2. **GTF Compatibility**: Gene annotation requires GTF file with specific attributes. Not all GTF formats are compatible. Users must ensure their GTF file contains the required attributes (default: `"gene_name"`).

3. **Memory Requirements**: LSI and PCA operations on large datasets can be memory-intensive. Users with datasets >100k cells may encounter memory issues on standard workstations.

4. **Visualization Dependency**: UMAP visualizations require the `color_var` column to exist in the AnnData object. If the column is missing, the tool will fail. Users must ensure their data contains the specified annotation column.

5. **File Format Constraints**: Tools only accept h5ad format for input/output. Users with data in other formats (csv, mtx, loom) must convert to h5ad before using these tools.

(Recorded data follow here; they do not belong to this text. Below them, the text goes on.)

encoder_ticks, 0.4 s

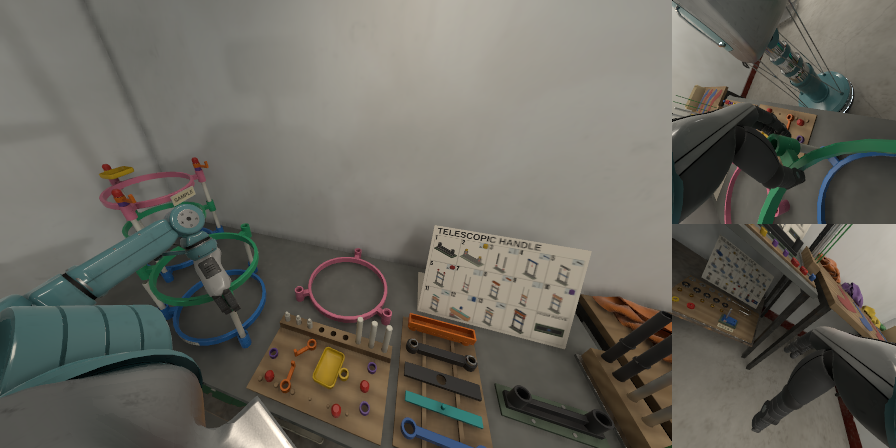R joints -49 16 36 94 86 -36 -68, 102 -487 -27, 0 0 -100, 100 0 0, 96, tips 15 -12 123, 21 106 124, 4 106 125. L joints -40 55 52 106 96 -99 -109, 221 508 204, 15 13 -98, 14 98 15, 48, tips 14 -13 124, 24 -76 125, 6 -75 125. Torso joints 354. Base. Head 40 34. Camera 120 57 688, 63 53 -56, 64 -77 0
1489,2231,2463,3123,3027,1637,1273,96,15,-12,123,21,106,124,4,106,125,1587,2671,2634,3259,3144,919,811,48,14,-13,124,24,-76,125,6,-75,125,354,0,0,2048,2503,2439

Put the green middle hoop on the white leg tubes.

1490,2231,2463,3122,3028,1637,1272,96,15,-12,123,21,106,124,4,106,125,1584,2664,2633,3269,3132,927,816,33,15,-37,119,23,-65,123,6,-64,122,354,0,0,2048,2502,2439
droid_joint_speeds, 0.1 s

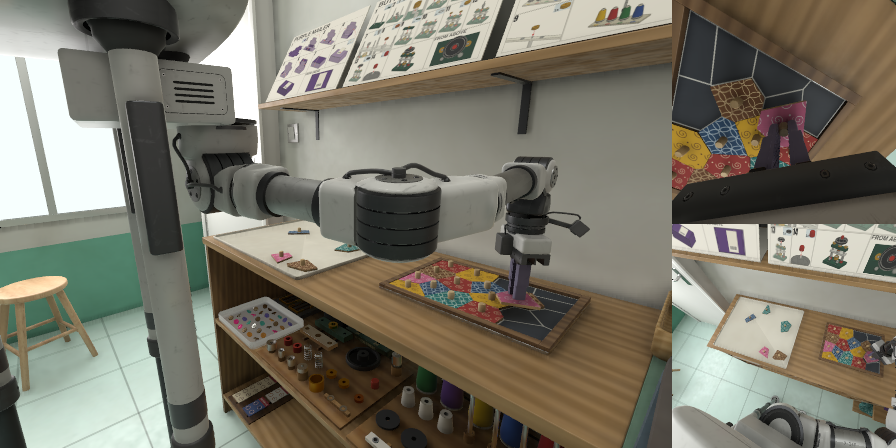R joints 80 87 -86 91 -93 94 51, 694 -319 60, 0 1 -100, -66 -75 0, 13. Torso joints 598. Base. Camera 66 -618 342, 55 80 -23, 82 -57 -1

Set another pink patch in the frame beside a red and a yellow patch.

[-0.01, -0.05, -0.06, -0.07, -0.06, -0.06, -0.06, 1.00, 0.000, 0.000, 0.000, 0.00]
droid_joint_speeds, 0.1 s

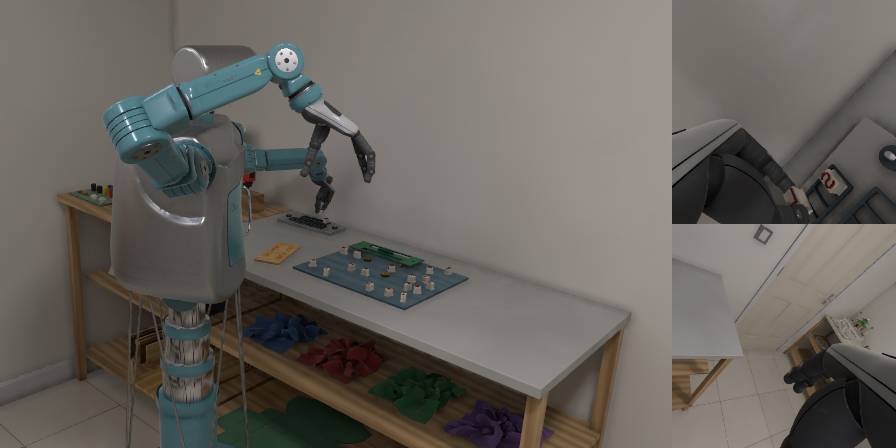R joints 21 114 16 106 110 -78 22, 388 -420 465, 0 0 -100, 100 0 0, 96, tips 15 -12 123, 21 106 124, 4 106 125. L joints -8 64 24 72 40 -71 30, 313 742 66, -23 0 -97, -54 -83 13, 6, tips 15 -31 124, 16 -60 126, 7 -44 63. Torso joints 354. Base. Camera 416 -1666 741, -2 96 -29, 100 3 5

## Testing Recommendations

1. **Test with tutorial data**: Verify tools reproduce exact tutorial results with Chen-2019 dataset
2. **Test with different organisms**: Verify GTF annotation works with different reference genomes
3. **Test with different annotation columns**: Verify `color_var` parameter works with different metadata
4. **Test with edge cases**:
   - Very small datasets (<100 cells)
   - Very large datasets (>100k cells)
   - Datasets with missing or malformed peak coordinates
   - GTF files with different attribute names

## Revision History

### Initial Implementation
- 4 tools: `glue_read_paired_data`, `glue_preprocess_scrna`, `glue_preprocess_scatac`, `glue_construct_guidance_graph`

### Revision 1 (2026-02-14)
**Changes Made**:
1. **Removed `glue_read_paired_data` tool**: Classified as NOT Applicable to New Data (only loads tutorial data without analytical transformation)
2. **Renamed `glue_construct_guidance_graph` to `glue_construct_regulatory_graph`**: Better matches tutorial section title "Construct prior regulatory graph"
3. **Updated documentation**: Corrected tool count from 4 to 3 tools

**Rationale**: Enforce strict adherence to "Applicable to New Data" classification. Data loading without analytical transformation should not be a standalone tool.

**Result**: All 3 remaining tools pass quality review with all checks passing.